La devastación humana y material ocasionada por la Segunda Guerra Mundial estaba fresca en las mentes de los fundadores de las Naciones Unidas. Como todas las guerras, también causó una devastación cultural. Los rasgos espirituales, materiales, intelectuales y afectivos de la sociedad se habían alterado gravemente. Los modos de vida y las maneras de vivir juntos se modificaron de forma radical. Los sistemas de valores se pusieron a prueba, y las tradiciones y las creencias de la sociedad a menudo se desafiaron o se suprimieron por completo. Las grandes obras de arte sufrieron graves daños o se robaron. La grandes obras arquitectónicas se destruyeron. Ciudades enteras quedaron pulverizadas.

Cuadro titulado «Hermandad» de Rufino Tamayo, donado por el gobierno de México a las Naciones Unidas.

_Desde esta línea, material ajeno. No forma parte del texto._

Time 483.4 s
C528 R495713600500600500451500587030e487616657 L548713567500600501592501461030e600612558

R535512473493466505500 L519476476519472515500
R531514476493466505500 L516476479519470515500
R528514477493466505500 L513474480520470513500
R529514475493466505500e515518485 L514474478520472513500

Y, sin embargo, las tradiciones culturales de un pueblo proporcionaron con frecuencia la fortaleza necesaria para perseverar en los momentos más difíciles. Su arte, sus tradiciones, su espiritualidad, sus canciones. Fue una gran lección de guerra: el patrimonio cultural de un pueblo y del planeta debe honrarse y conservarse, ya que es la representación de nuestro espíritu colectivo: la historia de nuestras pasiones más nobles y nuestras aspiraciones más altas.

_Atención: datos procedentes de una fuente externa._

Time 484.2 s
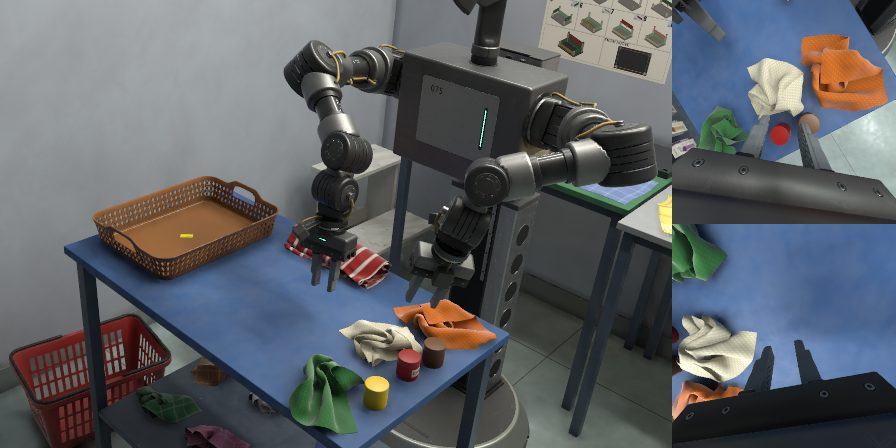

Como resultado de esta toma de conciencia, en 1946 se fundó la Organización de las Naciones Unidas para la Educación, la Ciencia y la Cultura (UNESCO), uno de los primeros órganos del sistema de las Naciones Unidas. Su mandato es preservar y promover todo aquello que contribuya al diálogo entre las civilizaciones, a saber: educación, ciencia y cultura. Esta es una tarea en la que participa la totalidad del sistema de las Naciones Unidas.

En marzo de 2001, la facción talibán en Afganistán destruyó dos estatuas de Buda que habían sido talladas hace 1.300 años en los acantilados de arenisca del Valle de Bamiyan.Una de ellas era la estatua de Buda más grande del mundo. Seis meses después, tras los atentados del 11 de septiembre de 2001 en los Estados Unidos y sus repercusiones, una oleada de intolerancia pareció extenderse por todo el mundo, como si de un tsunami cultural se tratase.

En este clima, la UNESCO adoptó su Declaración Universal sobre la Diversidad Cultural el 2 de noviembre de 2001. La Declaración reiteraba «que la amplia difusión de la cultura y la educación de la humanidad para la justicia, la libertad y la paz son indispensables para la dignidad del hombre y constituyen un deber sagrado que todas las naciones han de cumplir con un espíritu de responsabilidad y de ayuda mutua». Dos años más tarde, «recordando la trágica destrucción de los Budas de Bamiyan», aprobó por unanimidad la Declaración de la UNESCO relativa a la Destrucción Intencional del Patrimonio Cultural.

«La cultura debe ser considerada el conjunto de los rasgos distintivos espirituales y materiales, intelectuales y afectivos que caracterizan a una sociedad o a un grupo social y que abarca, además de las artes y las letras, los modos de vida, las maneras de vivir juntos, los sistemas de valores, las tradiciones y las creencias».

Declaración Universal de la UNESCO sobre la Diversidad Cultural (2001)

Ese mismo día, el 17 de octubre de 2003, la UNESCO adoptó una Convención para la Salvaguardia del Patrimonio Cultural Inmaterial Documento PDF. Incluía, en el ámbito del trabajo de la UNESCO, elementos culturales tales como las tradiciones orales, las costumbres, los idiomas, las artes del espectáculo, los usos sociales, los rituales, los actos festivos, los conocimientos y técnicas artesanales tradicionales, la protección de idiomas en peligro de desaparecer y el fomento de la diversidad lingüística.

Pero esto no era nuevo para la UNESCO, la cual había estado protegiendo y salvaguardando el patrimonio cultural y promoviendo el diálogo intercultural desde sus comienzos. Y esto se había ampliado de manera considerable con la aprobación en 1972 de su famosa Convención sobre la Protección del Patrimonio Mundial Cultural y Natural. Desde diciembre de 2008, 185 Estados han ratificado esta Convención, comprometiéndose a cooperar en la protección de los 878 sitios culturales de 145 países que forman parte actualmente de la Lista del Patrimonio Mundial.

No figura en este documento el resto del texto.